He wondered if he were in hospital but decided he wasn’t. The air smelled too clean and occasionally his senses were teased by wood smoke. The ‘nurse’ was certainly no NHS variety or. If she were, she’d be struck off for getting too close to a patient. He guessed he was in some village being cared for by the locals.
There was little else he could do but wait to get better or die. The air was cooling. Nightfall, he guessed. He felt covers being placed over him and then the woman lay at his side and bade him to rest easy.
********
It was dawn when Rhiannon realised that for the first time Kendal had slept the night through. She placed a hand tentatively against the pulse point in his neck.
“I’m not dead but I am bloody angry. What are you doing here?”
“You’re awake, thank God.” Relief surged through her.
“You won’t be thanking him when I have finished with you. I told you to leave.”
“Well, I didn’t.”
Porter shook his head.
“How long have we been here… where ever here is?”
“Here is the village you asked me to make for and we have been here three days.”
“Three days! That means that you missed your transportation out of Columbia. Layla won’t have waited.”
“There’ll be other boats. We will catch one when you are fit to travel.”
“When, where and how are we getting on a boat with Cortez’ men looking for us!?”
“I don’t know, I haven’t had time to think…”
“That’s just it, you didn’t think.”
“Look…” Rhiannon tried to speak but Kendal continued.
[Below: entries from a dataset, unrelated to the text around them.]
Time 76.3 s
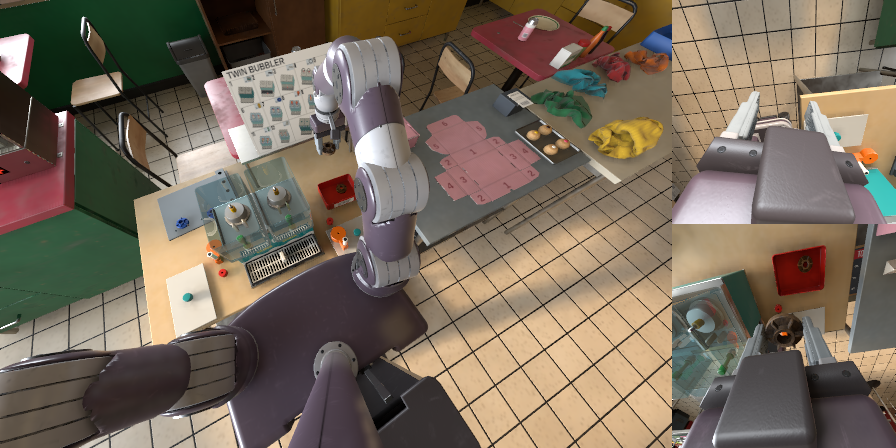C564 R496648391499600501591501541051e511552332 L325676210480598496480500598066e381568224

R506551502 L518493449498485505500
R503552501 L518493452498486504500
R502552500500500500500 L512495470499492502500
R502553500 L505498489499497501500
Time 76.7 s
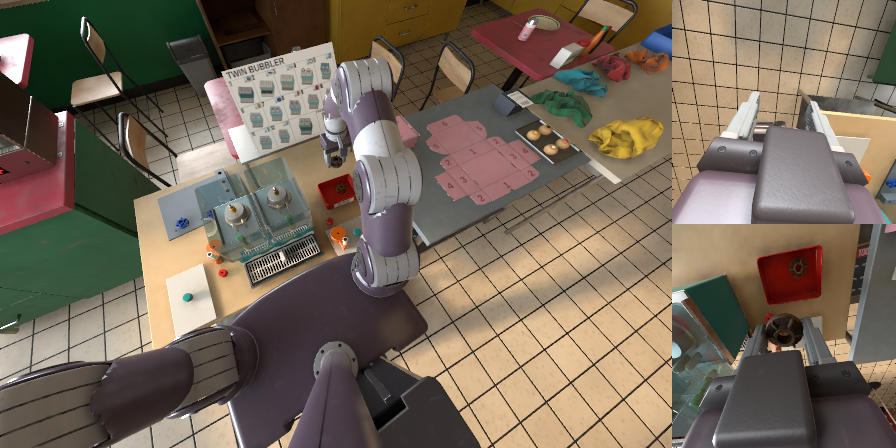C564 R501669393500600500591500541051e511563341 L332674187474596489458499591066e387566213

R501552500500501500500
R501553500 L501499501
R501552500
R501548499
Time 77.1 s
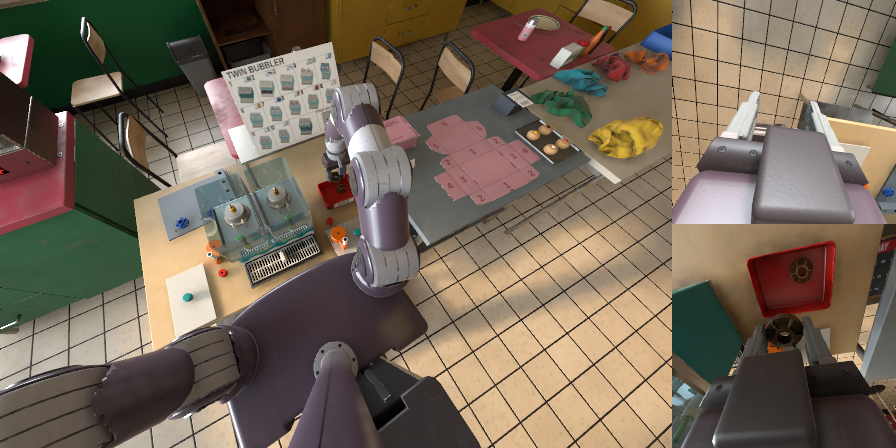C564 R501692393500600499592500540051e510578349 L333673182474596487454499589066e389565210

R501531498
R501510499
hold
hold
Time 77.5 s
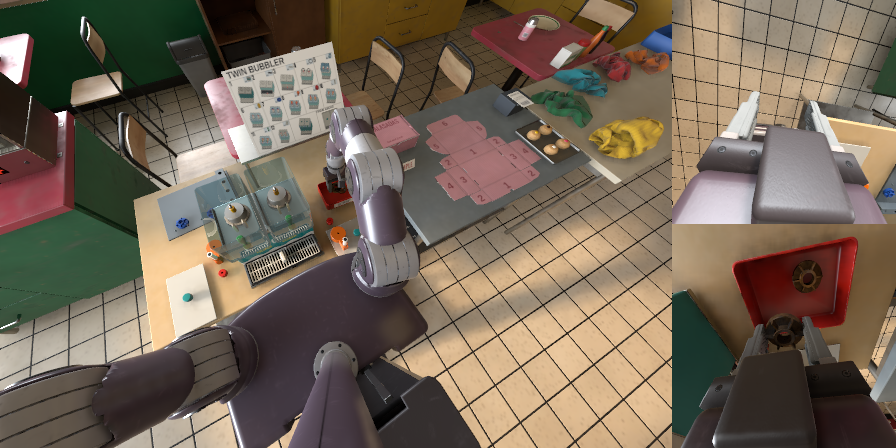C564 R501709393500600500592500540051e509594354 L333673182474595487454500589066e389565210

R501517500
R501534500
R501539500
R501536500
“You should have gone, luv. You’re not stupid, you know the danger you’re in, not to mention the danger you put this village in. Do you have any idea what he will do if he finds out they helped us?”
Rhiannon stared at him, suddenly uncaring that he’d been seriously ill – still was.
“Do I have…? He’ll send his thugs in here and they will put a host of bullets in the head of the village chief before shooting a child because he’s crying, leaving some poor women to hold him as he bleeds to death. So, yes, you fucking asshole, I do know and so do they, but they still chose to help us.”
“Rhiannon.” He struggled to sit up.
“Shut up, just shut up. I’m not trained like you and Layla, whoever she is. Death and killing, they mean something to me even if they don’t to you. Maybe, you fucking jerk, I just couldn’t have another death on my conscience. I see death when I close my eyes – a young priest and child – and I didn’t want to see yours as well. Can you just try and understand that?”
“Rhiannon!”
She put her hand up.
“No, I need some space for a while. You can’t follow me, you aren’t strong enough. So, just lie there and think about showing some gratitude.”
He watched as she walked away.
“Shit, that did not go well,” he said to himself.